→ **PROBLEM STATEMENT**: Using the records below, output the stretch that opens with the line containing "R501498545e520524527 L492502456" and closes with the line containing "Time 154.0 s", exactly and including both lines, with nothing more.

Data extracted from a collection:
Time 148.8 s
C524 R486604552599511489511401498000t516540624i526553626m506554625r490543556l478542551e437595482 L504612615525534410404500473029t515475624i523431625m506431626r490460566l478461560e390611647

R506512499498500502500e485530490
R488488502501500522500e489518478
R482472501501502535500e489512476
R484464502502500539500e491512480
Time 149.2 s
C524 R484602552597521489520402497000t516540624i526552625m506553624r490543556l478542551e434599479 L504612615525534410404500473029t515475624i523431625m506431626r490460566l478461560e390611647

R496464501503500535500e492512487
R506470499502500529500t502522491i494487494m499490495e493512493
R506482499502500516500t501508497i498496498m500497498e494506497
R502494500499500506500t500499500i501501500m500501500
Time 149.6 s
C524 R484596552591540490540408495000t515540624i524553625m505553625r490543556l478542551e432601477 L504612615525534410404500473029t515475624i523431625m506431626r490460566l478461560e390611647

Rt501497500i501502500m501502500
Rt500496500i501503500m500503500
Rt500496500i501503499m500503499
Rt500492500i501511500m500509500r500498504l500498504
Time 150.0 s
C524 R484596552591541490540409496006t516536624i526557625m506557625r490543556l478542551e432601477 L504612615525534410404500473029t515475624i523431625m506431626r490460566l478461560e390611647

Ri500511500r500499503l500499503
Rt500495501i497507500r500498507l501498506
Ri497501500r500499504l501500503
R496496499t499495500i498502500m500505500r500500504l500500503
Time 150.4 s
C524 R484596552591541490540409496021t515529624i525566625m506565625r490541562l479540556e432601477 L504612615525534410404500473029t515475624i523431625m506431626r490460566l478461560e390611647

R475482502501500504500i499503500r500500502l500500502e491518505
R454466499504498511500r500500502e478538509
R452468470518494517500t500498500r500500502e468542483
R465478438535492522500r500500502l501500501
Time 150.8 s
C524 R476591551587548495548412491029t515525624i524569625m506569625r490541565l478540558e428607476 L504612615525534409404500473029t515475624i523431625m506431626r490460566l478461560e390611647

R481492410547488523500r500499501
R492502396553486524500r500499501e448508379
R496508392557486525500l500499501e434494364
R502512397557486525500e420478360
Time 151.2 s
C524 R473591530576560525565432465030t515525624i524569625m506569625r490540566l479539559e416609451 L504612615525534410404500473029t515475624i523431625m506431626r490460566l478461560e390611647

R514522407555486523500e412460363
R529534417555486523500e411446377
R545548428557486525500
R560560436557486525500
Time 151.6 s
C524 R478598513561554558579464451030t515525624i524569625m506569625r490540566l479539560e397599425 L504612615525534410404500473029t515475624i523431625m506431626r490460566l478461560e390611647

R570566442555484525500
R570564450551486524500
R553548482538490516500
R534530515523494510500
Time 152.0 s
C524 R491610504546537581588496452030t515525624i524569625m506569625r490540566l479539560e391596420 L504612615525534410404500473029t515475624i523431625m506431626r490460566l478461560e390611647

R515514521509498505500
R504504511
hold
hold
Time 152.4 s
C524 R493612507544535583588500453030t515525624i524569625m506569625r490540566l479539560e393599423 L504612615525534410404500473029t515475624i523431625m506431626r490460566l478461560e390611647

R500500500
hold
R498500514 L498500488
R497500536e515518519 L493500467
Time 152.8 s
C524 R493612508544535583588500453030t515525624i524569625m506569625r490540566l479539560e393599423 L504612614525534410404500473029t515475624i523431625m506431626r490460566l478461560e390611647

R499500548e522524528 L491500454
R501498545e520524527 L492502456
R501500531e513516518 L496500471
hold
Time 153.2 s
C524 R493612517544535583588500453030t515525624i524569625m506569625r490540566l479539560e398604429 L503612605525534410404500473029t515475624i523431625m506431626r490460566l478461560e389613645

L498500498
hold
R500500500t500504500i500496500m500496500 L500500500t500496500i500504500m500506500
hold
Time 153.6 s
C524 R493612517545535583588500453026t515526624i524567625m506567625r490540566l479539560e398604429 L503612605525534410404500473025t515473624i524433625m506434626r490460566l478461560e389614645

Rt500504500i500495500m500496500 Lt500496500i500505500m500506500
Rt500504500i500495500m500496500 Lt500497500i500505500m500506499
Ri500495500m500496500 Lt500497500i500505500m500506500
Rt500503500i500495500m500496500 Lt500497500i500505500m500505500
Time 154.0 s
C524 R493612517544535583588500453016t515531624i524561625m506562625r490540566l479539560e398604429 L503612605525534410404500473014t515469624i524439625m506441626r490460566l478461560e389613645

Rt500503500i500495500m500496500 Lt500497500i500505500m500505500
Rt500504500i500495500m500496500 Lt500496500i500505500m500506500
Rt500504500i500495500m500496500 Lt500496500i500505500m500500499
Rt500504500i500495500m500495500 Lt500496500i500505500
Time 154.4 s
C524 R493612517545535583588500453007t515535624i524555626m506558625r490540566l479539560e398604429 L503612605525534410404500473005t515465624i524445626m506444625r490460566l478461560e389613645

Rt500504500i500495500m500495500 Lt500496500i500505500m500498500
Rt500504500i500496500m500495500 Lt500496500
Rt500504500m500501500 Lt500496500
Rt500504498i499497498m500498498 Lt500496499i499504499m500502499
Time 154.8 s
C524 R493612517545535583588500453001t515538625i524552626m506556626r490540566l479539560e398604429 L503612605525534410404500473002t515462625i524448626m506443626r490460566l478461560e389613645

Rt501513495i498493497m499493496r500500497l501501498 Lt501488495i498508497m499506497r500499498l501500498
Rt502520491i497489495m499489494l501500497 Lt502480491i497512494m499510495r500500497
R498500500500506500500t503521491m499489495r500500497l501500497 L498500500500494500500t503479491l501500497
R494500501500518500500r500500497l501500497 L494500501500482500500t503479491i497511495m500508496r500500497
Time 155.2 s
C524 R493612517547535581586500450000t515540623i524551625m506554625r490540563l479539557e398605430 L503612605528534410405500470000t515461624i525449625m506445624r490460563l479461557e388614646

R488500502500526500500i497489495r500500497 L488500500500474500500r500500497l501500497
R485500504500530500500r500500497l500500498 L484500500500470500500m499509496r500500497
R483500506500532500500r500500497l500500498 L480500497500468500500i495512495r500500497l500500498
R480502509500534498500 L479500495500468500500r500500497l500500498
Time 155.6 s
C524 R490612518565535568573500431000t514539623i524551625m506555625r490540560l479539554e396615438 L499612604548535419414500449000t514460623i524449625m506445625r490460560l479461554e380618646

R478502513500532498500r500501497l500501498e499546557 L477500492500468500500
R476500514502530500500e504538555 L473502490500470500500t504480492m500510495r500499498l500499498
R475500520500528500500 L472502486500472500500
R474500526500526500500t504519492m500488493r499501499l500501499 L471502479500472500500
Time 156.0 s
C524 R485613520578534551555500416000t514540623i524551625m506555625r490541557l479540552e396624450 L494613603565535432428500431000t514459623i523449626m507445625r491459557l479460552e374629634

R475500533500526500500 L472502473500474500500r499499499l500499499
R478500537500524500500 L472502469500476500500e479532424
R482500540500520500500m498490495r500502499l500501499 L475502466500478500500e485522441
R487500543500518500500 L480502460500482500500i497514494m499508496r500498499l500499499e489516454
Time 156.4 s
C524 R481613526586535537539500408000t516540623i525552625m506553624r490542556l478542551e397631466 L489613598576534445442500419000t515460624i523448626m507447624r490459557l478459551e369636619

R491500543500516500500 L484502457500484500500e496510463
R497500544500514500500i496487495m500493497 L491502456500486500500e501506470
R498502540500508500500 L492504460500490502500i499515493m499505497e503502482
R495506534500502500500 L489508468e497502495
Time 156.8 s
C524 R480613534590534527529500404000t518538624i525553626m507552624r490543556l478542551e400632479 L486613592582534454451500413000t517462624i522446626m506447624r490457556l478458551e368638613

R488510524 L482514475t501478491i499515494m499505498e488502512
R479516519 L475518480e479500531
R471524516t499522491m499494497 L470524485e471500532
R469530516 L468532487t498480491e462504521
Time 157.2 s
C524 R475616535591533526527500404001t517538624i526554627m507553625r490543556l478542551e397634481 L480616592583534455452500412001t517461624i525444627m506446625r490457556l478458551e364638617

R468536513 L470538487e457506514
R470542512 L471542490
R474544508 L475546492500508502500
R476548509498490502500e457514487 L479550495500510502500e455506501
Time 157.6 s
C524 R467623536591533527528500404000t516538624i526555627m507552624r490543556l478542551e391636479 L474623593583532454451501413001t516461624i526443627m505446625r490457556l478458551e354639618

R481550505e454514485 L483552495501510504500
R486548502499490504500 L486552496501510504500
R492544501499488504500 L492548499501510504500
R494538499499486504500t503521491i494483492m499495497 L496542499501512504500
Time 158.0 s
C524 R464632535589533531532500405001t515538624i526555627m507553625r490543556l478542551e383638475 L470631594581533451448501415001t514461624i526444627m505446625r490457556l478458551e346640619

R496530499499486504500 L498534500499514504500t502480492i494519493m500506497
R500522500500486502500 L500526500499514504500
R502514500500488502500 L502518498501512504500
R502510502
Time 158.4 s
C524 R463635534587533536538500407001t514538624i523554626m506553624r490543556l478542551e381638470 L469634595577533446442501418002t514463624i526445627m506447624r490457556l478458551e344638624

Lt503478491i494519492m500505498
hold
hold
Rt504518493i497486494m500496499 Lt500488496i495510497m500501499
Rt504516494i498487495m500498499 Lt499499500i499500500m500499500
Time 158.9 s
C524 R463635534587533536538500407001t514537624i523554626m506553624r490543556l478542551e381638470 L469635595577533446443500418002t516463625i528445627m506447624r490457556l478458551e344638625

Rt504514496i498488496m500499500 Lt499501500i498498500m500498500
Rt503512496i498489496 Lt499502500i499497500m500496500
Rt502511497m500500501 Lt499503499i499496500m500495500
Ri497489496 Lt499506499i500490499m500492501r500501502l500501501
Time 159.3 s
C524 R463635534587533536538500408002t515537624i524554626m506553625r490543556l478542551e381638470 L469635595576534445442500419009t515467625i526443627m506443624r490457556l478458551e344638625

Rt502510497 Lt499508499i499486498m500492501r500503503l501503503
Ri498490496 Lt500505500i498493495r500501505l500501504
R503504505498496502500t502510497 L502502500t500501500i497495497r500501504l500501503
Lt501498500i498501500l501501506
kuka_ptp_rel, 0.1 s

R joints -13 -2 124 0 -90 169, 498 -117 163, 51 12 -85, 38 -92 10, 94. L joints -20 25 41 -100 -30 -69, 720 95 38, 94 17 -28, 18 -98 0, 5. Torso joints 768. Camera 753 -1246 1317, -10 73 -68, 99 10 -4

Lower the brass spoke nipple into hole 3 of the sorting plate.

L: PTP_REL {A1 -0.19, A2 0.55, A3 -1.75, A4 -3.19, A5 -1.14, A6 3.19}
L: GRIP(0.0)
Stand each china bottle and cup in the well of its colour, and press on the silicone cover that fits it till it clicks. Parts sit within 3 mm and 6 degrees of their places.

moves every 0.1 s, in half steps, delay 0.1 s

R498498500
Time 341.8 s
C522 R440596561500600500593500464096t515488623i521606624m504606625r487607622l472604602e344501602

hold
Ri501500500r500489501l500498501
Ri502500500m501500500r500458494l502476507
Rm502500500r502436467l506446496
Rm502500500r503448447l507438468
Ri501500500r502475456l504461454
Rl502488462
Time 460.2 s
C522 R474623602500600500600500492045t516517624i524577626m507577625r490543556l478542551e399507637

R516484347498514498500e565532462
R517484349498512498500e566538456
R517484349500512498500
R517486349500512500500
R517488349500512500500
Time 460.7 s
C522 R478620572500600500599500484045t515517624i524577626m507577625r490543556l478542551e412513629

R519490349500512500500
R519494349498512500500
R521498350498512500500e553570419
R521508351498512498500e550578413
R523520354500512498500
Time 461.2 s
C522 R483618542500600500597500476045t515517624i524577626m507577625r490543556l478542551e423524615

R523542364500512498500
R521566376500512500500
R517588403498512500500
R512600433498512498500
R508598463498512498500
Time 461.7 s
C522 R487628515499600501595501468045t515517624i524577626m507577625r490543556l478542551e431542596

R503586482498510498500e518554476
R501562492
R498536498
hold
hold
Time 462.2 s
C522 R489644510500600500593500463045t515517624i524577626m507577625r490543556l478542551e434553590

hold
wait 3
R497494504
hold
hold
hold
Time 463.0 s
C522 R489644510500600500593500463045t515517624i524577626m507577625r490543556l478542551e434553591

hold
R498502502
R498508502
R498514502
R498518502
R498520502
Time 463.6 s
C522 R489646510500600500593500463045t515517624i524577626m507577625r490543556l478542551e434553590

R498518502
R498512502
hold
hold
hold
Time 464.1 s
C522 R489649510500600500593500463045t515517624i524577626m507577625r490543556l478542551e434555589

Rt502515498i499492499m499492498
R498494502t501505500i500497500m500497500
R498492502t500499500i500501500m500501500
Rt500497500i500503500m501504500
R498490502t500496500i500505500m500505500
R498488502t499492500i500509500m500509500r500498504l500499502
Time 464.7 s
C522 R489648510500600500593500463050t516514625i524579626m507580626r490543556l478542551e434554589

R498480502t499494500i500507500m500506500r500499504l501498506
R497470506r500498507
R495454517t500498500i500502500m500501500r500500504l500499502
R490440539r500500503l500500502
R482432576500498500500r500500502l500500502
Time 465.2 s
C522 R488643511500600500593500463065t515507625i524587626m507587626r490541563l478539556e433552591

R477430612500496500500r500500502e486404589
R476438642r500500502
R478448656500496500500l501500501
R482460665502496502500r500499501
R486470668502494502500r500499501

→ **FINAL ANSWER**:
R501498545e520524527 L492502456
R501500531e513516518 L496500471
hold
Time 153.2 s
C524 R493612517544535583588500453030t515525624i524569625m506569625r490540566l479539560e398604429 L503612605525534410404500473029t515475624i523431625m506431626r490460566l478461560e389613645

L498500498
hold
R500500500t500504500i500496500m500496500 L500500500t500496500i500504500m500506500
hold
Time 153.6 s
C524 R493612517545535583588500453026t515526624i524567625m506567625r490540566l479539560e398604429 L503612605525534410404500473025t515473624i524433625m506434626r490460566l478461560e389614645

Rt500504500i500495500m500496500 Lt500496500i500505500m500506500
Rt500504500i500495500m500496500 Lt500497500i500505500m500506499
Ri500495500m500496500 Lt500497500i500505500m500506500
Rt500503500i500495500m500496500 Lt500497500i500505500m500505500
Time 154.0 s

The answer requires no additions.